Review configuration
The Review configuration window displays your selections in SQL code. If you want to change the configuration, you must go back through the Load data wizard workflow to the section that you want to change and amend your selection. You cannot edit the SQL code in the Review configuration window.
- Select Run ingestion to load your data. The Load data wizard completes and your configuration will run in the Develop Space inside the Firebolt Workspace. The main window in the SQL editor contains the SQL script that configures your load data selections, and may contain several queries.
View results and query statistics
After your load data job completes, you can view the results of each query that was configured by the Load data wizard in Firebolt user interface under Results in the bottom window. If you need to edit the queries, you can enter the change into the SQL Editor directly and select Run.
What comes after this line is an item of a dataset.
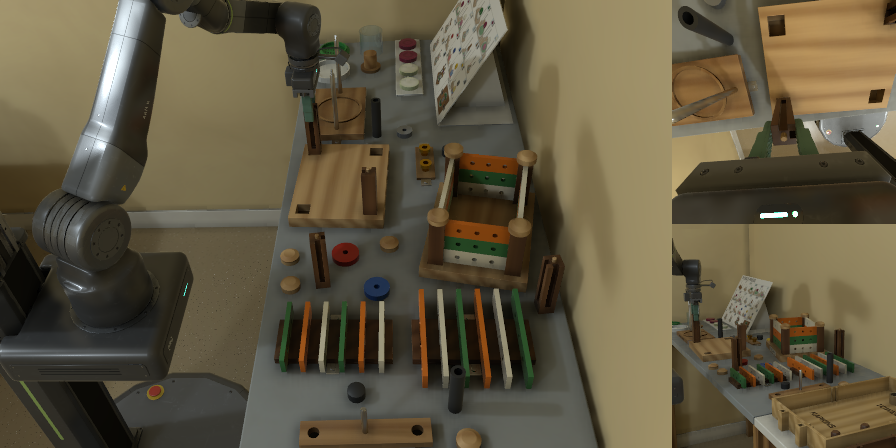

- View information about your query in the Statistics tab. This information contains the status of the query, how long it took to run, and the number of rows processed during the data loading job.
-
View metrics in the Query Profile tab for each operator used in your query. Select an operation to view metrics. These metrics include the following:
- The output cardinality - the number of rows each operator produced.
- The thread time - the sum of the wall clock time that threads spent to run the selected operation across all nodes.
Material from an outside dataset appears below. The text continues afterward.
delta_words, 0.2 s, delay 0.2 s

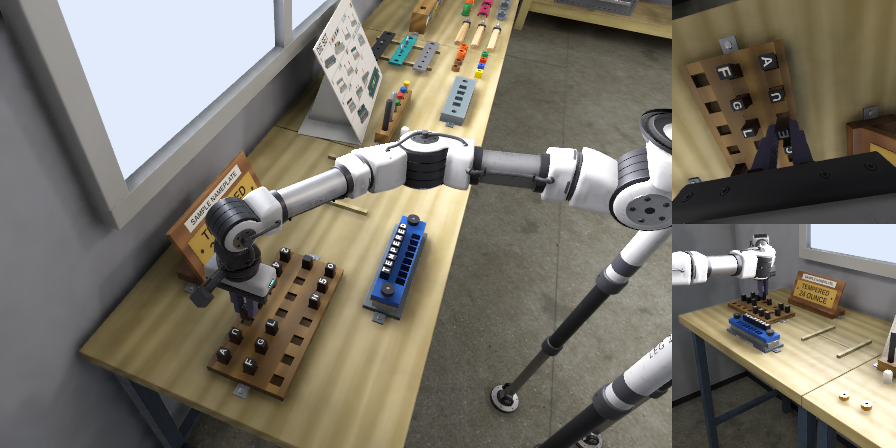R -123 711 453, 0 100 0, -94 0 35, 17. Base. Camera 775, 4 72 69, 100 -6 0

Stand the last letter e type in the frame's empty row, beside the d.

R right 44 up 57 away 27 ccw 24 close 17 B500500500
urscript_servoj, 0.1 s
- The CPU time - the sum of the time that threads that ran the operator were scheduled on a CPU core.
- The output types - the data types of the result of the query.
You can use metrics in the Query Profile tab to analyze and measure the efficiency and performance of your query. For example, If the CPU time is much smaller than thread time, the input-output (IO) latency may be high or the engine that you are using may be running multiple queries at the same time. For more information, see Example with ANALYZE.
- View monitoring information including the percent CPU, memory, disk use and cache read in the Engine monitoring tab. Information is shown from the last 5 minutes by default. Select a different time interval from the drop-down menu next to Last 5 minutes. You can also select the Refresh icon next to the drop-down menu to update the graphical information.
-
View detailed information associated with each query in the Query history tab. This information includes the query status, start time, number of rows and bytes scanned during the load, user and account information. You can do the following:
- Select the Refresh icon to update the query history and ID.
- Select the filter icon () to remove or add columns to display.
- Select the More options icon () to export the contents of the Query history tab to a JSON or CSV file.